Bisa terjadi penglihatan ganda, penglihatan kabur, bintik buta yang besar, kebutaan
pada salah satu mata atau gangguan penglihatan lainnya.Yang paling berbahaya adalah jika
terjadi kebutaan total, yang bisa timbul secara mendadak jika aliran darah ke saraf
penglihatan (nervus optikus) tersumbat. Yang khas adalah rahang, otot-otot pengunyahan dan
lidah bisa terluka jika makan atau berbicara. Gejala lainnya bisa meliputi polimialgia
rematika. Diagnosis dan terapi steroid sangat penting untuk pencegahan pada potensi
ireversibel kerusakan iskemik organ terakhir.

BAB II

TINJAUAN PUSTAKA

I.

Definisi
Arteritis Temporalis (Giant Cell Arteritis/Arteritis Sel Raksasa) adalah
penyakit peradangan dan kerusakan pada pembuluh darah yang mensuplai daerah
kepala, terutama arteri besar atau menengah cabang dari leher yang mensuplai darah
ke daerah temporal.

II.

Anatomi

Gambar 1. Arteri temporalis

Arteritis temporalis menunjukkan predileksi untuk arteri vertebralis, arteri subklavia,


dan cabang-cabang ekstrakranial dari arteri karotid (yaitu, superficial temporal,
oftalmik, oksipital, dan arteri ciliary posterior).
III.

Epidemiologi
Insidensi arteritis temporalis di Olmsted County, Minnesota, Amerika Serikat
pada tahun 1975, prevalensi adalah 133 kasus per 100.000 pada orang yang berusia
50 tahun atau lebih. Insidensi arteritis temporalis di Skandinavia adalah 23,3-33,6 per
100.000 pada orang yang berusia 50 tahun atau lebih.
Prevalensi sangat tergantung pada jumlah individu yang berusia 50 tahun atau
lebih tua, usia rata-rata onset adalah 75 tahun.
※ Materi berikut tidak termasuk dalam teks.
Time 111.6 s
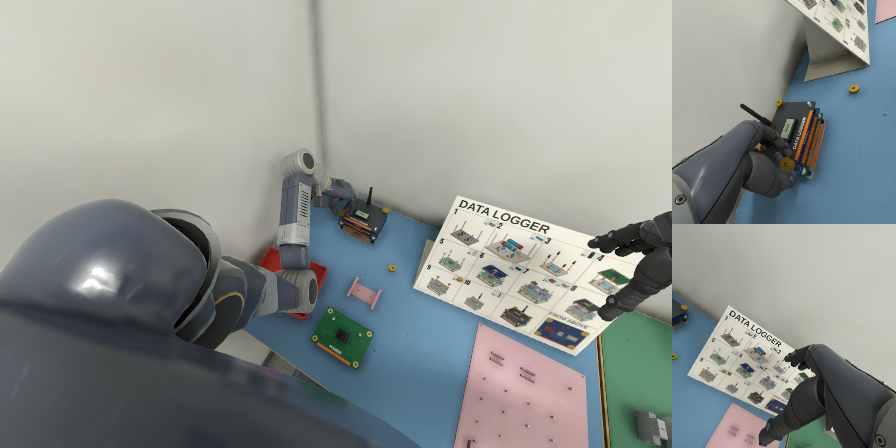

Negara-negara dengan harapan hidup
yang lebih rendah memiliki prevalensi yang lebih rendah.
Penyakit ini lebih sering menyerang perempuan dengan rasio perempuan dan
laki-laki kira-kira 3,7:1.

IV.

Etiologi
Etiologi arteritis temporal adalah multifaktorial dan ditentukan oleh faktor
lingkungan dan genetik. Data menunjukkan bahwa penyakit ini mungkin disebabkan
oleh paparan antigen eksogen. Banyak virus dan bakteri telah diusulkan berpotensial,
termasuk parvovirus, virus parainfluenza, varicella zoster virus, Chlamydia
pneumoniae, dan Mycoplasma pneumoniae.
Sel T direkrut ke dinding pembuluh darah setelah paparan awal antigen.
Mereka melepaskan sitokin yang bekerja pada makrofag lokal dan sel raksasa berinti
banyak. Respon dari makrofag dan sel raksasa berinti banyak dengan sitokin
tergantung pada lokasi mereka dalam dinding pembuluh darah.
Adventitia berbasis makrofag menghasilkan interleukin-6 (IL-6), yang
selanjutnya menambah kaskade inflamasi. Makrofag dalam media menghasilkan
radikal oksigen bebas dan metalloproteases, yang menghancurkan dinding arteri dan
fragmen lamina elastis. Dengan gangguan dari lamina elastis internal, intima migrasi
menjadi myofibroblasts, yang berproliferasi dan menjadi matriks ekstraseluler.
Proses migrasi didorong oleh intima berbasis makrofag yang menghasilkan
platelet-derived growth factor (PDGF) dan faktor pertumbuhan endotel vaskular
(VEGF). Efek dari peristiwa ini adalah arteritis dengan kehancuran vaskular lokal dan
hiperplasia intimal menyebabkan stenosis luminal dan oklusi.

V.

Patofisiologi
Arteritis temporalis merupakan penyakit imunitas seluler. Kerusakan
vaskulitis dimediasi oleh CD4+ yang diaktifkan sel T helper dalam menanggapi
antigen yang disajikan oleh makrofag. Respon inflamasi primer mempengaruhi
lamina elastis internal. Sel raksasa berinti banyak, yang merupakan ciri histologis
arteritis temporalis, mungkin berisi fragmen serat elastis. Antigennya tidak diketahui,
tetapi elastin tetap merupakan suspek yang penting.
Arteri temporal superfisial terlibat dalam sebagian besar pasien. Distribusi
topografi arteritis temporalis, yang mencerminkan predileksi untuk lamina elastis
internal, termasuk lengkungan aorta dan cabang-cabangnya.Arteritis temporalis tidak
menyebabkan luas vaskulitis serebral intrakranial, karena arteri intrakranial kurang
mempunyai lamina elastis internal. Arteritis temporalis tidak melibatkan arteri
cervicocephalic, termasuk arteri karotis dan vertebralis. Ini biasanya mempengaruhi
arteri dalam pola berikut:
Arteri carotis eksterna dan interna ekstrakranial dan segmen proksimal

intracranial
Cabang Intraorbital, terutama posterior ciliary dan arteri oftalmik
Arteri vertebralis
Arteritis vertebra merupakan ekstrakranial, tetapi dapat memperpanjang

sampai intracranial selama kira-kira 5 mm di luar penetrasi dural.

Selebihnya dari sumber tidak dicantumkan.